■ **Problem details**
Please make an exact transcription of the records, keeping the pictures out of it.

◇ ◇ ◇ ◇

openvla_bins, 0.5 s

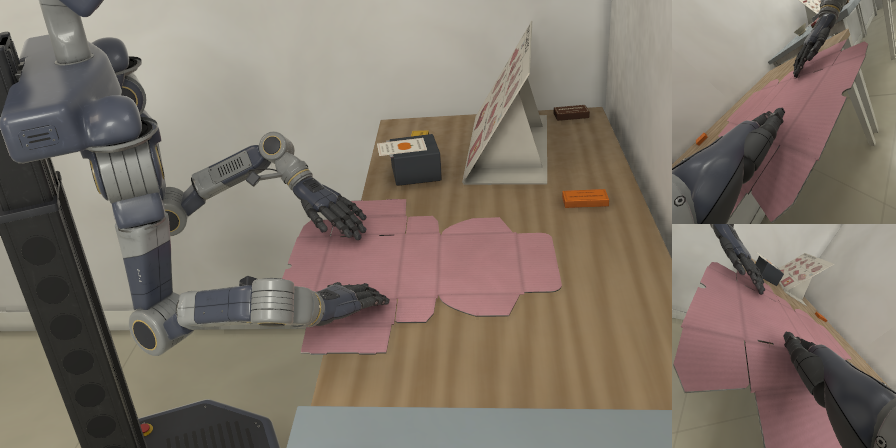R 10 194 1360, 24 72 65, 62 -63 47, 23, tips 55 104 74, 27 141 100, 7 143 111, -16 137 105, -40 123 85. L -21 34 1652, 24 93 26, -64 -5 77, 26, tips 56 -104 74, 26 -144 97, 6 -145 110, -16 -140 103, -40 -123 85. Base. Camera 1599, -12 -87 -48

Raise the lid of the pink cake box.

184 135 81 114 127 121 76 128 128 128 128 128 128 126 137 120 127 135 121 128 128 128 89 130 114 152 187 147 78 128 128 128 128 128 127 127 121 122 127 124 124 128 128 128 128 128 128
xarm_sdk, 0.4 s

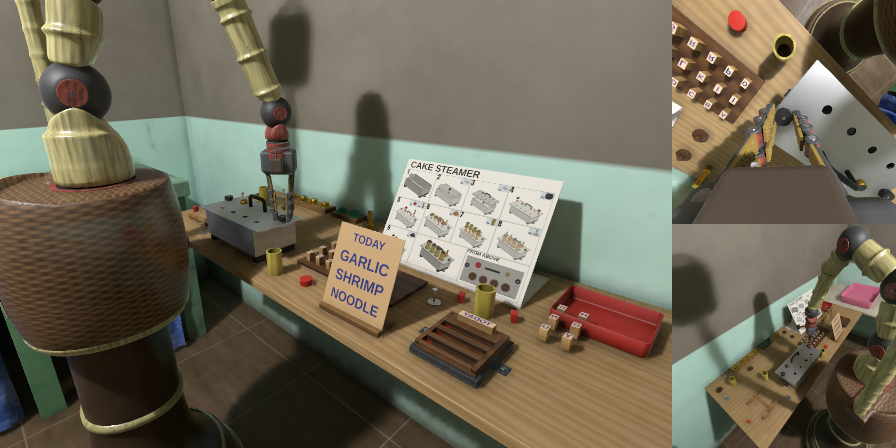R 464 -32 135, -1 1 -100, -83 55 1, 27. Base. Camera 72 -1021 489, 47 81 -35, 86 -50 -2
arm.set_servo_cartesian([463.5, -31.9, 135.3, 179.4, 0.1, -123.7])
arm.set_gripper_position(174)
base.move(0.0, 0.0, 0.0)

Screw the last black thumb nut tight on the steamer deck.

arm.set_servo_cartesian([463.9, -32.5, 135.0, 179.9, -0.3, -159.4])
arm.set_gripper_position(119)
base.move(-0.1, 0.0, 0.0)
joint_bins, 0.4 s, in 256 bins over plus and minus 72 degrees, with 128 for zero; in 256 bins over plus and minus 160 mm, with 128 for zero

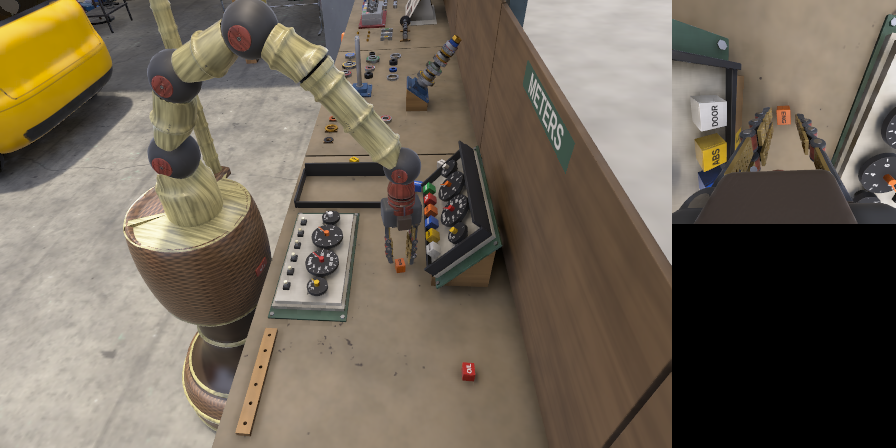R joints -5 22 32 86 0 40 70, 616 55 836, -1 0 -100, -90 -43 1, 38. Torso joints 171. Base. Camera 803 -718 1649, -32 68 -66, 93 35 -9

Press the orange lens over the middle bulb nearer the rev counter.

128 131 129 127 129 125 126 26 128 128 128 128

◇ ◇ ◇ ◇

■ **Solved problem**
openvla_bins, 0.5 s

R 10 194 1360, 24 72 65, 62 -63 47, 23, tips 55 104 74, 27 141 100, 7 143 111, -16 137 105, -40 123 85. L -21 34 1652, 24 93 26, -64 -5 77, 26, tips 56 -104 74, 26 -144 97, 6 -145 110, -16 -140 103, -40 -123 85. Base. Camera 1599, -12 -87 -48

Raise the lid of the pink cake box.

184 135 81 114 127 121 76 128 128 128 128 128 128 126 137 120 127 135 121 128 128 128 89 130 114 152 187 147 78 128 128 128 128 128 127 127 121 122 127 124 124 128 128 128 128 128 128
xarm_sdk, 0.4 s

R 464 -32 135, -1 1 -100, -83 55 1, 27. Base. Camera 72 -1021 489, 47 81 -35, 86 -50 -2
arm.set_servo_cartesian([463.5, -31.9, 135.3, 179.4, 0.1, -123.7])
arm.set_gripper_position(174)
base.move(0.0, 0.0, 0.0)

Screw the last black thumb nut tight on the steamer deck.

arm.set_servo_cartesian([463.9, -32.5, 135.0, 179.9, -0.3, -159.4])
arm.set_gripper_position(119)
base.move(-0.1, 0.0, 0.0)
joint_bins, 0.4 s, in 256 bins over plus and minus 72 degrees, with 128 for zero; in 256 bins over plus and minus 160 mm, with 128 for zero

R joints -5 22 32 86 0 40 70, 616 55 836, -1 0 -100, -90 -43 1, 38. Torso joints 171. Base. Camera 803 -718 1649, -32 68 -66, 93 35 -9

Press the orange lens over the middle bulb nearer the rev counter.

128 131 129 127 129 125 126 26 128 128 128 128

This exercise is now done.